▪ L’Espagne a reperdu du terrain avant que nous puissions constater qu’elle en avait gagné. Lundi matin, les marchés actions du monde entier grimpaient grâce aux espoirs d’une solution au problème de l’euro. L’après-midi, le rebond était terminé.
Mais c’est ainsi que vont les sauvetages de l’euro. Leurs effets ont une durée de vie de plus en plus courte. Bientôt, les investisseurs réaliseront qu’ils ne fonctionnent pas du tout… et il n’y aura plus de rebonds. Un nouveau plan de sauvetage sera annoncé. Les investisseurs se rendront compte que ce n’est qu’une escroquerie de plus. Et les actions baisseront.
Quand ça arrivera, la partie sera terminée.
Nous ne sommes peut-être plus très loin de ce point, désormais.
En attendant, les Etats-Unis sont inquiets eux aussi. Au sujet de l’Europe, au bord de la débâcle ? Peut-être. Au sujet de la Chine, qui se développe à son rythme le plus lent des 13 dernières années ? Peut-être.
Au sujet des Etats-Unis eux-mêmes… où la « reprise » est portée disparue ? C’est quasi-certain.
Dans les bureaux de la Chronique Agora, nous restons sans soucis. Une autre manière de dire que nous profitons du spectacle. Que vont faire les truqueurs maintenant, nous demandons-nous ? Chaque tentative aggrave les choses. Mais ils s’obstinent.
A l’attention de nos lecteurs qui auraient encore des billes en jeu, nous maintenons notre drapeau d’Alerte au Krach pendant encore quelques jours. Ce marché pourrait très vite mal tourner. Si vous y avez des billes, retirez-les vite.
▪ Pendant ce temps, en Argentine…
Et à l’attention de tout le monde, nous portons nos yeux vers la pampa. Existe-t-il une politique si idiote que même les Argentins ne l’ont pas tentée ? Y’a-t-il un désastre financier si catastrophique que les gauchos ne l’ont pas répété au moins deux ou trois fois ? Y’a-t-il un tour si malhonnête ou d’une fraude si transparente que les politiciens au sud du Rio de la Plata n’en font pas une habitude régulière ?
Le stratégiste en chef de notre bureau d’investissement familial, Rob Marstrand, qui vit à Buenos Aires, nous rend visite aux Etats-Unis cette semaine. Il nous dit que c’est un crime, en Argentine, que de mentionner le marché « parallèle » en dollars. Sur le marché officiel, le peso s’échange toujours à environ 4,4 pour un dollar.

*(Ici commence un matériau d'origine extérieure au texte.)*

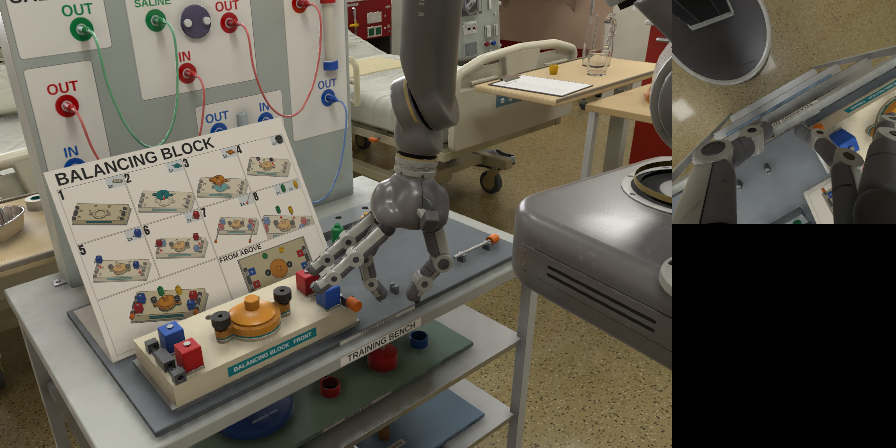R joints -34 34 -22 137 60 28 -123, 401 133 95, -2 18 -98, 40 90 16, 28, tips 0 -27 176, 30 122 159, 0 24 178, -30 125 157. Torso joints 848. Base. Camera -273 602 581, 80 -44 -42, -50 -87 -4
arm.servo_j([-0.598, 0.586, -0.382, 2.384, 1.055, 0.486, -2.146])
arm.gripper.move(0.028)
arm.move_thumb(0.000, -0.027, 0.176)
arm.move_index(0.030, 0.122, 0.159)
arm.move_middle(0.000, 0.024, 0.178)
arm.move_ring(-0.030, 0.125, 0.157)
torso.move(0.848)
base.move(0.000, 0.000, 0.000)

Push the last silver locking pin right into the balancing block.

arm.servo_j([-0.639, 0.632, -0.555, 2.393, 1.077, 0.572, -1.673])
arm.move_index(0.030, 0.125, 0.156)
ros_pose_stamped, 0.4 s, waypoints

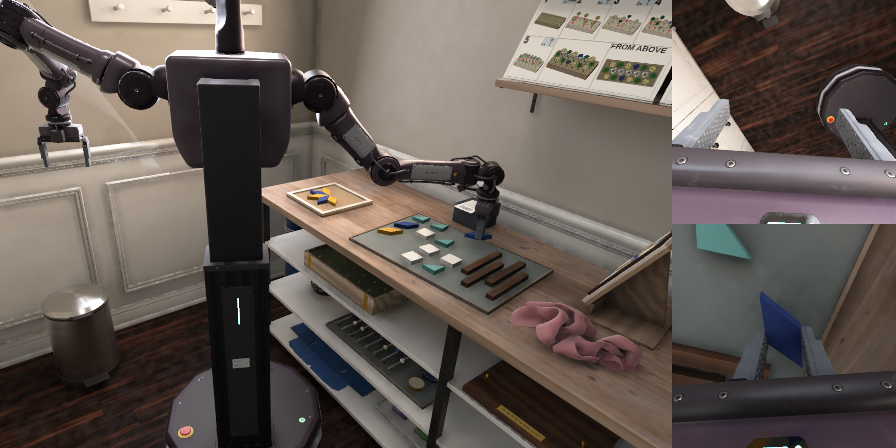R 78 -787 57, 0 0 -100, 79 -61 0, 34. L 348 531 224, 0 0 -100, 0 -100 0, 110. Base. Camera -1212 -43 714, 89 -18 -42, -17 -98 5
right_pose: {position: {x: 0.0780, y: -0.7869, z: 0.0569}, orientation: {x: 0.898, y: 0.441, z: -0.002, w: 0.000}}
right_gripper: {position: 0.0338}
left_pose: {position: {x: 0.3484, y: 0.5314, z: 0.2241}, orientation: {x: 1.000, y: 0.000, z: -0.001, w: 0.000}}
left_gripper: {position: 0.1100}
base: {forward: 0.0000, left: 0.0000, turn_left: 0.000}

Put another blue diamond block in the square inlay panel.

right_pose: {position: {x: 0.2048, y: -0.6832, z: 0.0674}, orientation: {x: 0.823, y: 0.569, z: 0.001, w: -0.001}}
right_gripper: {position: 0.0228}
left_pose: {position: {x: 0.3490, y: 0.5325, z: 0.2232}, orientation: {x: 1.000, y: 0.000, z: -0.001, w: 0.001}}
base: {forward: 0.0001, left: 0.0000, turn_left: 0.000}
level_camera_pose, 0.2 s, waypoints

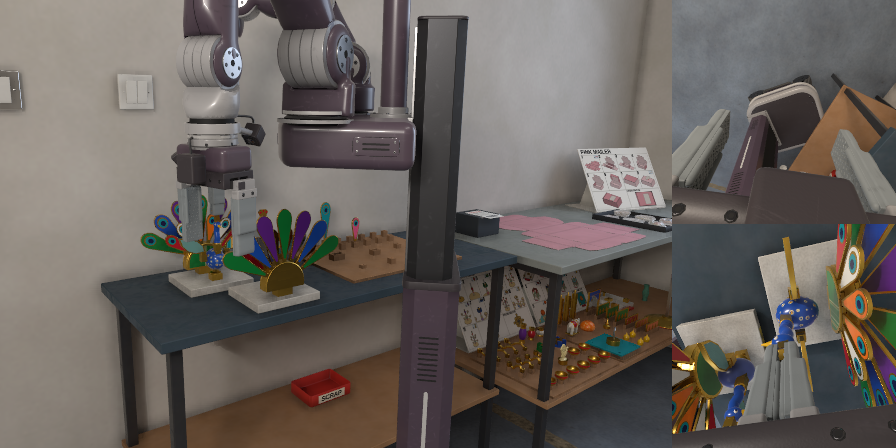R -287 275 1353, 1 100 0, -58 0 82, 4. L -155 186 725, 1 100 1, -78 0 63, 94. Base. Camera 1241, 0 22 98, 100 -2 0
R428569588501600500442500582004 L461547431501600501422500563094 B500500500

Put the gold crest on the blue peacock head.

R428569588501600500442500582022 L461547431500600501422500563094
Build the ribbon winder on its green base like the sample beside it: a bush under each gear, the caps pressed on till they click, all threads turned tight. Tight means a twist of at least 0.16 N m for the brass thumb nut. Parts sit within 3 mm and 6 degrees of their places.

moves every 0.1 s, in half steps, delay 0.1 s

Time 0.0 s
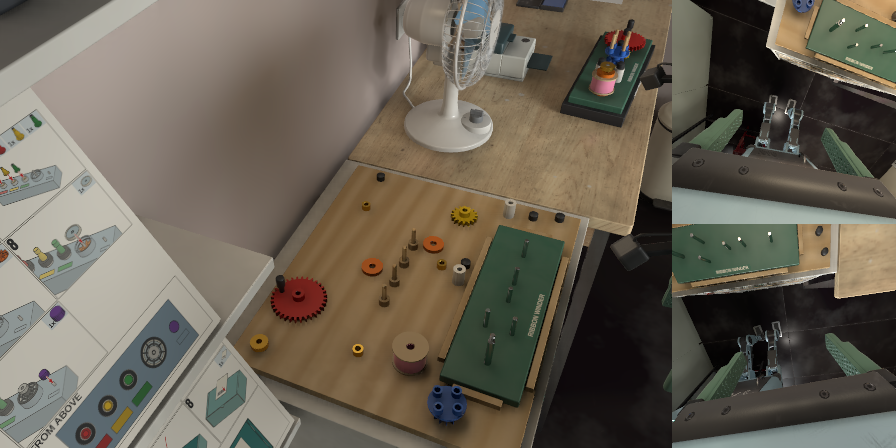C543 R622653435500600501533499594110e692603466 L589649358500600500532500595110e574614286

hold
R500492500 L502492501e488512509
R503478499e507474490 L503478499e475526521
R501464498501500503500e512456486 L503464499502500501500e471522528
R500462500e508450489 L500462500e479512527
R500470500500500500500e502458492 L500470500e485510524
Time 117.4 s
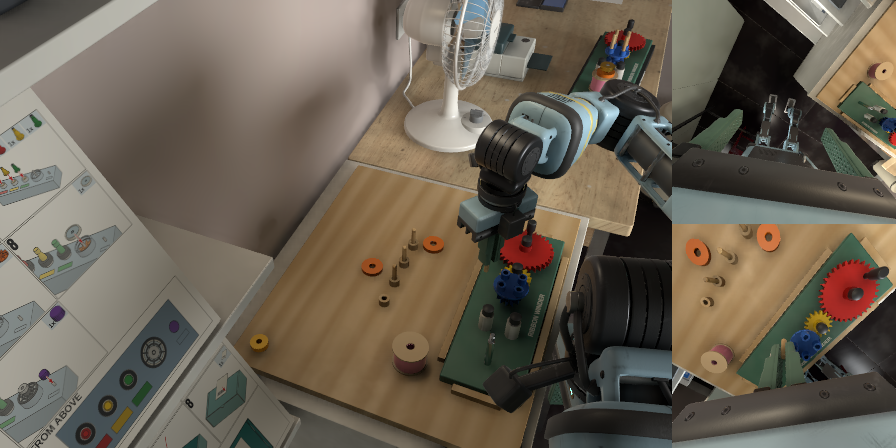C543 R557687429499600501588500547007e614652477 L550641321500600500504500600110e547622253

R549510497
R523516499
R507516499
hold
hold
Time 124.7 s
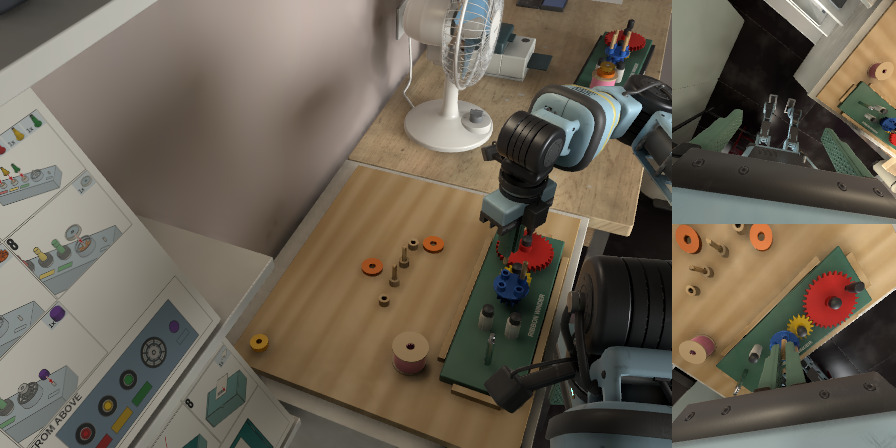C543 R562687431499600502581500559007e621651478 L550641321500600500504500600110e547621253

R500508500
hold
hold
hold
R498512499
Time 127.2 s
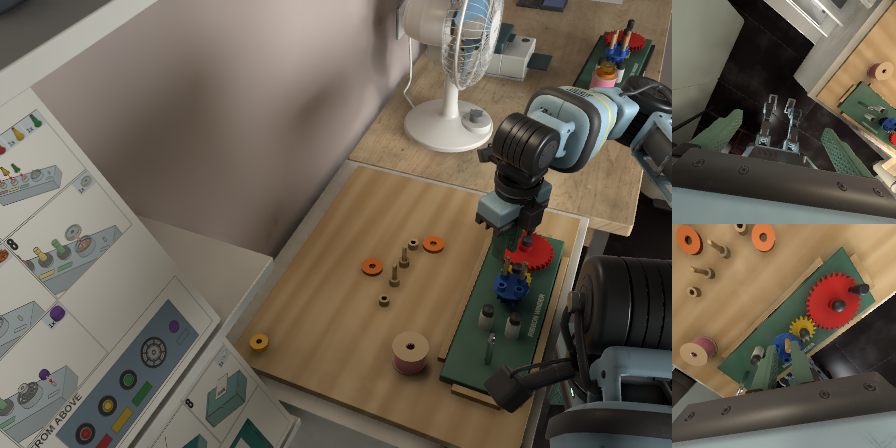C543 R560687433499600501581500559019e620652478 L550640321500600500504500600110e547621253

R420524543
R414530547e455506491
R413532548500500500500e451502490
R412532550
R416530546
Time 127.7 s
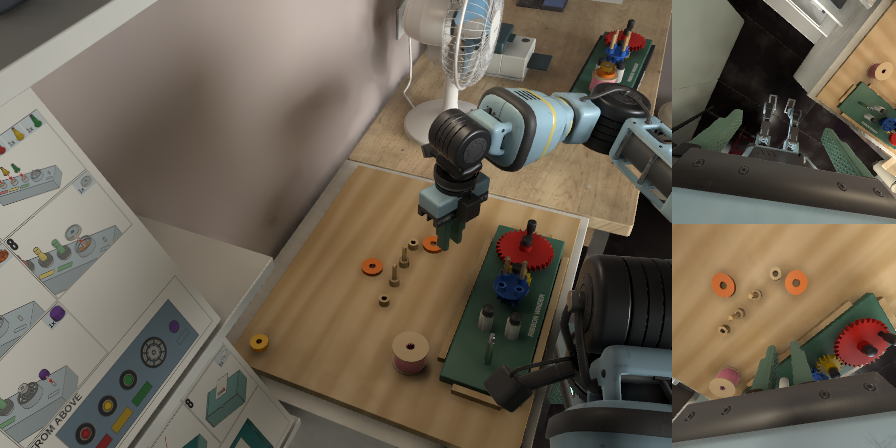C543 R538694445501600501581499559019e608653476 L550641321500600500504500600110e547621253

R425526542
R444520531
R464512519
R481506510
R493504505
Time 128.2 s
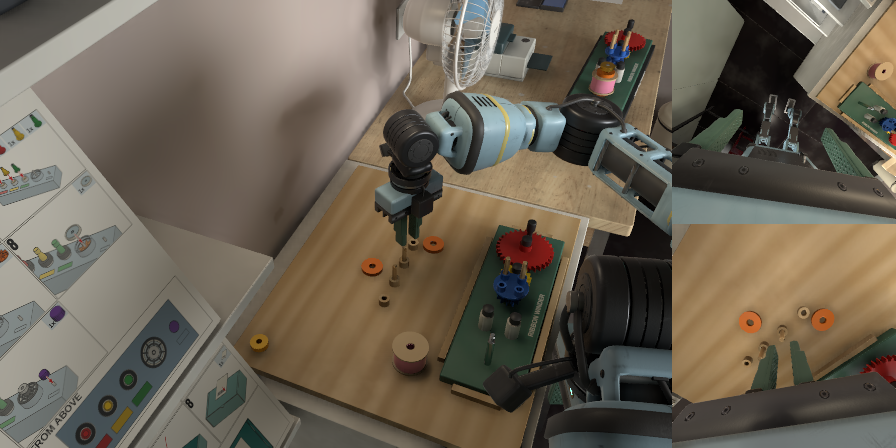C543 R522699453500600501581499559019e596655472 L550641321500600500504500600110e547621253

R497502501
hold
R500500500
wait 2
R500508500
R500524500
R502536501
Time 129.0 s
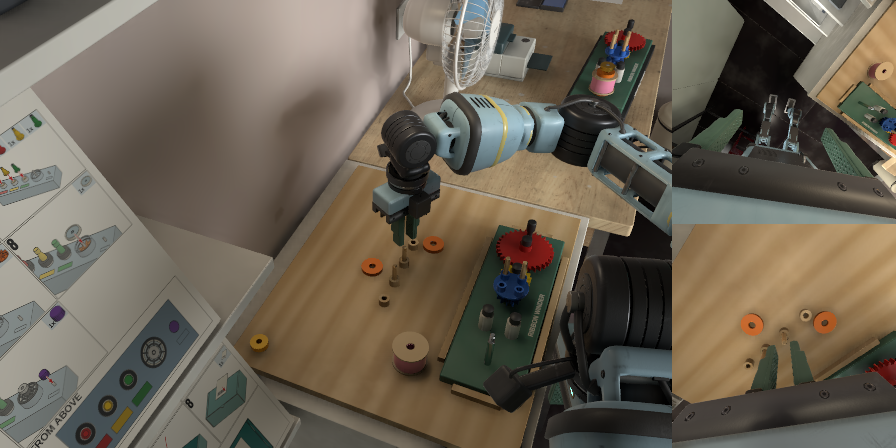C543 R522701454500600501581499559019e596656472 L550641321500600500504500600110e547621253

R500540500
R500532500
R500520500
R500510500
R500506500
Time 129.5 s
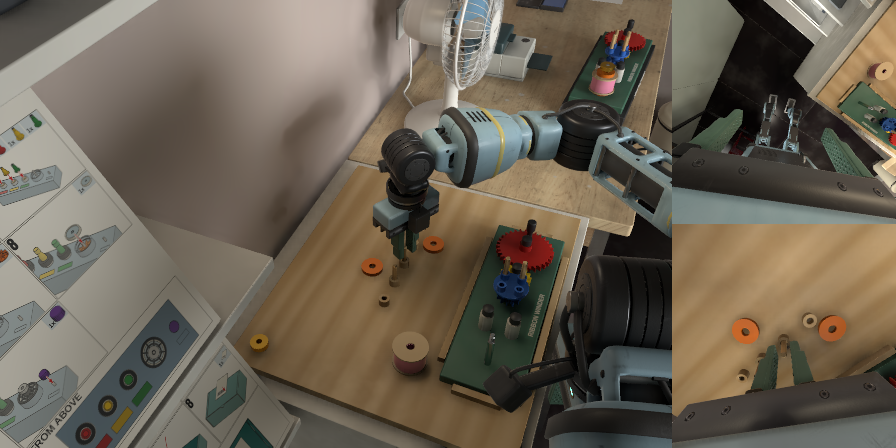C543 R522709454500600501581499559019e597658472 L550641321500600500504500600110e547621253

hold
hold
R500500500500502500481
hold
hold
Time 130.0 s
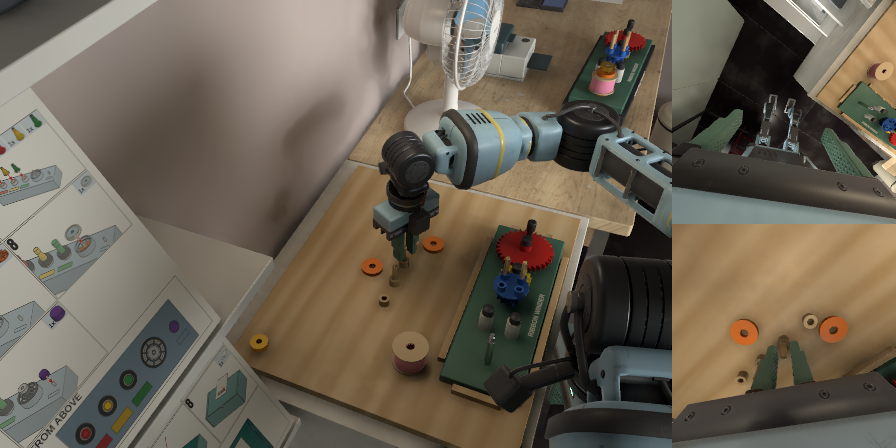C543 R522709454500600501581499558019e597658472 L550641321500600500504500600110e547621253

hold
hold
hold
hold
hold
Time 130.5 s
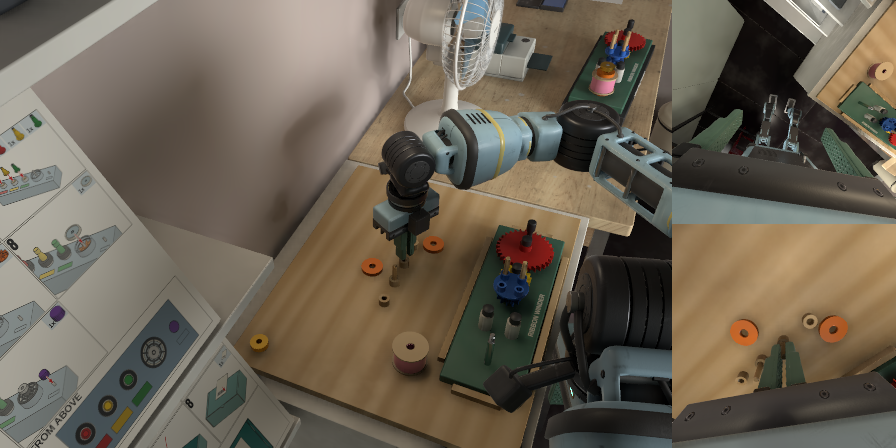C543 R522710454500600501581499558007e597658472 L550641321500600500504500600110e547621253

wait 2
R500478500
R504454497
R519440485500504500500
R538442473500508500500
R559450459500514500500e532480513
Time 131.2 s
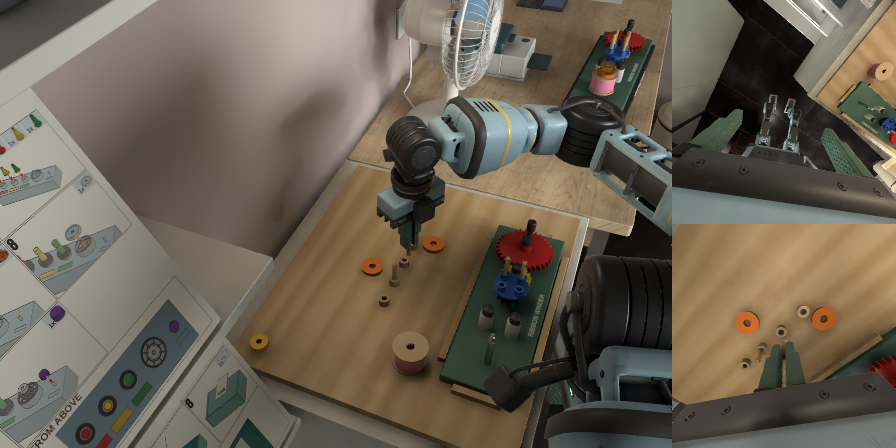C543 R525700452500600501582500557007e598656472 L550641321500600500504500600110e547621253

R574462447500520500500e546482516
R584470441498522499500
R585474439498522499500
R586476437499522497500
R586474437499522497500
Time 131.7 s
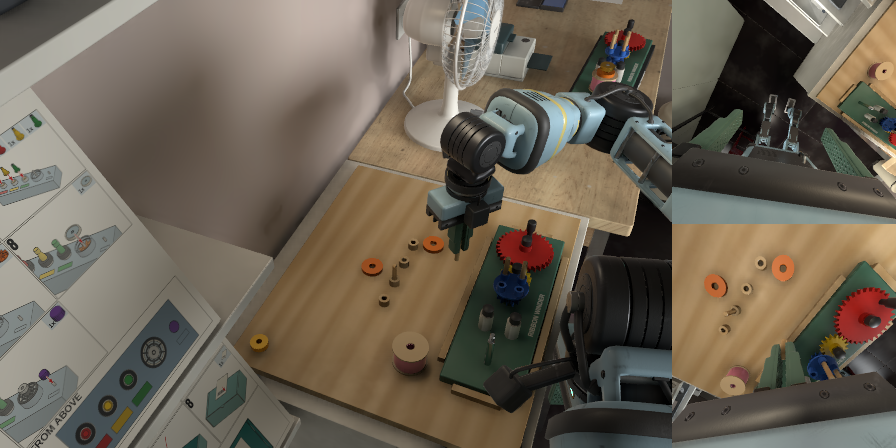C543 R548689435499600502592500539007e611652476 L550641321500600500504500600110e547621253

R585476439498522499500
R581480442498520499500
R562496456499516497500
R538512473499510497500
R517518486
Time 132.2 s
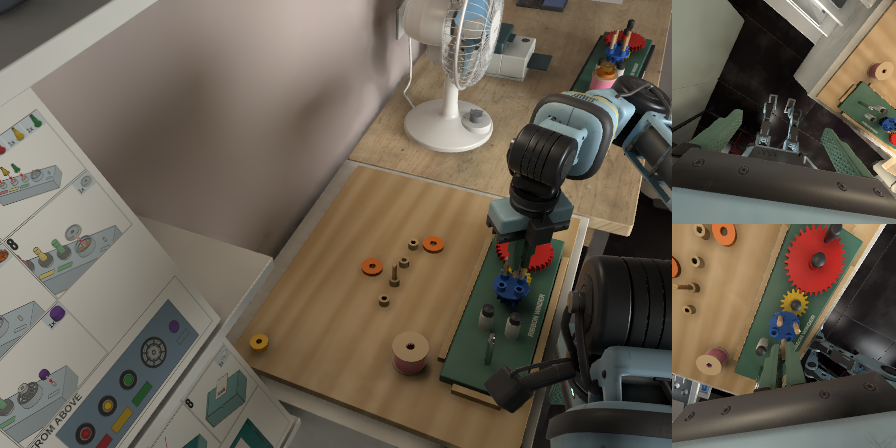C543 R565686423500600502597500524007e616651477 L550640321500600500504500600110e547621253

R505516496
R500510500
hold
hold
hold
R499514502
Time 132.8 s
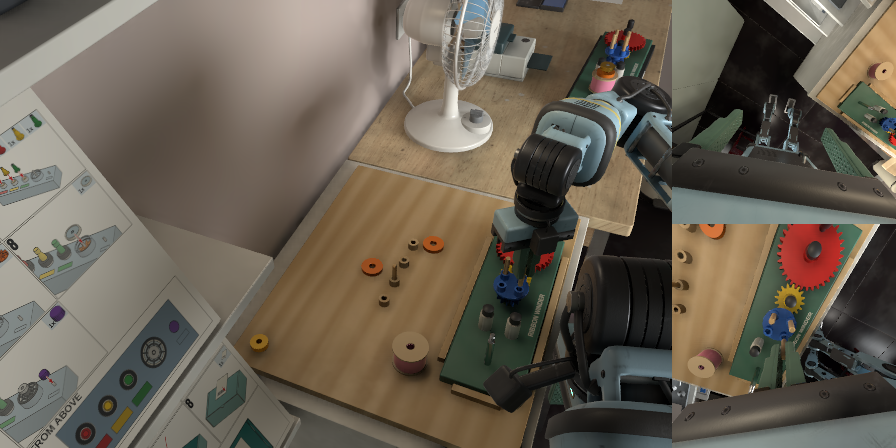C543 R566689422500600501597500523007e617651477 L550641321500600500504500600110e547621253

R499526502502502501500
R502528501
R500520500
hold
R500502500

Sur les marchés officieux — c’est-à-dire sur le marché parallèle — le peso « bleu » s’échange à moins de 5,1 pour un billet vert.
Mais apparemment, c’est illégal d’en parler.
De même, il est apparemment illégal de publier le taux d’inflation réel. Les autorités argentines ont leur taux : les contredire est un crime.
Le gouvernement essaie aussi d’empêcher les Argentins d’utiliser le dollar comme protection contre l’inflation du peso. La présidente a annoncé qu’elle transformait en pesos ses propres dépôts en dollars, pour donner l’exemple.
« Je peux vous garantir qu’elle ne convertit pas ses comptes en Suisse, » déclare Rob.
Mais l’Argentin moyen n’est pas né de la dernière pluie. Il a déjà vécu pas mal de choses. Il sait que quand un gouvernement se retrouve dans les ennuis financiers, on ne peut pas lui faire confiance. Il sait qu’il saisira tout l’argent sur lequel il peut mettre la main — surtout s’il s’agit de devises étrangères. Alors s’il a épargné des dollars, il les cache… ou il les fait sortir du pays.
Pourquoi les Argentins seraient-ils aussi nerveux ? Parce que leurs dépôts en dollars ont été saisis et convertis de force en pesos il y a 10 ans ? Parce que le peso a été dévalué de 66% durant la dernière crise ? Ou parce que le peso argentin d’il y a 50 ans a été dévalorisé d’environ 42 000 milliards de pourcents ? Nous ne savons pas comment une telle chose est mathématiquement possible… mais c’est ce que nous avons lu.
Faillites, dévaluations, hyperinflation — les Argentins ont tout vu.
Les Américains et les Européens ont beaucoup à apprendre.